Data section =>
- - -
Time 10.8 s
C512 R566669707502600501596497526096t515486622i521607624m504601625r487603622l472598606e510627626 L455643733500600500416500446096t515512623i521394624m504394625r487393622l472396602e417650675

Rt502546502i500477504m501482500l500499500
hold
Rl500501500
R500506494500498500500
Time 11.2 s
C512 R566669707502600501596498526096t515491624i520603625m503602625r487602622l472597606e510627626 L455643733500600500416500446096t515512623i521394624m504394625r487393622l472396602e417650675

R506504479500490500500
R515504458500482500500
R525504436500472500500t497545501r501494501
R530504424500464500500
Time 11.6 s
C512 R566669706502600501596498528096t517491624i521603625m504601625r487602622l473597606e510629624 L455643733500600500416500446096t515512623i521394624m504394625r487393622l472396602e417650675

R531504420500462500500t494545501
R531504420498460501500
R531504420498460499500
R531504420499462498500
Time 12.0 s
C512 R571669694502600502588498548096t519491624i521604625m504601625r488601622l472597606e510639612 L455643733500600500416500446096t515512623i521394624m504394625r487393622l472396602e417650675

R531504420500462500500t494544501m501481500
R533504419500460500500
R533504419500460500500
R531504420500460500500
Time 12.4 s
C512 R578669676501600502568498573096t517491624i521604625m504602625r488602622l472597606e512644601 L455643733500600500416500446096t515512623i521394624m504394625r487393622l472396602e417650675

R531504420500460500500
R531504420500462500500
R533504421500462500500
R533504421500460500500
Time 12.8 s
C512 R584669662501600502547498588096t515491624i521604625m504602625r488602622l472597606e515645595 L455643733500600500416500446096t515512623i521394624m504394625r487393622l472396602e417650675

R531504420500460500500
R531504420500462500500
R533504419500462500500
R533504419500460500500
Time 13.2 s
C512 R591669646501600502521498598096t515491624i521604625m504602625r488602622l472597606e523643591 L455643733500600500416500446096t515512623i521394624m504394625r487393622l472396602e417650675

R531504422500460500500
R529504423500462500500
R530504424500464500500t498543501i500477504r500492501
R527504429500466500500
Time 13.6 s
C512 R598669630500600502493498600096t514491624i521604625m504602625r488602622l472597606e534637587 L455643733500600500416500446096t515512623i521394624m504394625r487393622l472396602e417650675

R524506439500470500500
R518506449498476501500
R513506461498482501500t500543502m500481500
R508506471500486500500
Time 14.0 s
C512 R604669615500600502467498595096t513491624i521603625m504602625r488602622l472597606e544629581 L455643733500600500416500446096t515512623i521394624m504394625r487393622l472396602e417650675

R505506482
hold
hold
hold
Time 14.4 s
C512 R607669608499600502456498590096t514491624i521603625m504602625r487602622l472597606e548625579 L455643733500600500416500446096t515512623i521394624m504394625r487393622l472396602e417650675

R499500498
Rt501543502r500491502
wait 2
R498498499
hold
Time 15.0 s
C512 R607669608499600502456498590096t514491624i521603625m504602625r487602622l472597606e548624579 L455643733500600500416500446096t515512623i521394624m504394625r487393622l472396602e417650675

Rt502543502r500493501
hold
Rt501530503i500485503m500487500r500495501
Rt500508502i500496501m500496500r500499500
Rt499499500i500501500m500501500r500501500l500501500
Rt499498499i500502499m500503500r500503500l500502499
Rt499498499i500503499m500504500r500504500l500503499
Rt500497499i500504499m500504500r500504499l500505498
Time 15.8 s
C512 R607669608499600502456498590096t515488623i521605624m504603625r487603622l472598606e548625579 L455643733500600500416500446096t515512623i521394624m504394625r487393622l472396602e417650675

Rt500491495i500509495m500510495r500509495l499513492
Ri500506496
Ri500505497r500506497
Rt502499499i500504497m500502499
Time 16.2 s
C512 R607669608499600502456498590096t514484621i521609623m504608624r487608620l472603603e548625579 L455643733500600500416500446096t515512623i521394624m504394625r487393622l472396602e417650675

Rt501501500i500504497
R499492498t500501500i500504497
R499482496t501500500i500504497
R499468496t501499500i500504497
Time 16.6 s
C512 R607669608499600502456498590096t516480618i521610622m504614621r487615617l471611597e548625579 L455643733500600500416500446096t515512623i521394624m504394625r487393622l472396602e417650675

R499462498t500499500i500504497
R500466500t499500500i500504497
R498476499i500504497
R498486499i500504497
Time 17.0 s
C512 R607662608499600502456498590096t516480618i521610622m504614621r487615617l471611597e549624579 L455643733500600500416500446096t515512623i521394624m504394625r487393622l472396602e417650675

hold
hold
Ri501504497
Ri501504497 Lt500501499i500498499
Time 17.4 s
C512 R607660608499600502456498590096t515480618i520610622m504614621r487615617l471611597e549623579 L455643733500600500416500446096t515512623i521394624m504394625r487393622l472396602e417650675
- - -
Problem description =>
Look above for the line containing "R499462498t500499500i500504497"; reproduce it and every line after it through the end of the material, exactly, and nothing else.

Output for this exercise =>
R499462498t500499500i500504497
R500466500t499500500i500504497
R498476499i500504497
R498486499i500504497
Time 17.0 s
C512 R607662608499600502456498590096t516480618i521610622m504614621r487615617l471611597e549624579 L455643733500600500416500446096t515512623i521394624m504394625r487393622l472396602e417650675

hold
hold
Ri501504497
Ri501504497 Lt500501499i500498499
Time 17.4 s
C512 R607660608499600502456498590096t515480618i520610622m504614621r487615617l471611597e549623579 L455643733500600500416500446096t515512623i521394624m504394625r487393622l472396602e417650675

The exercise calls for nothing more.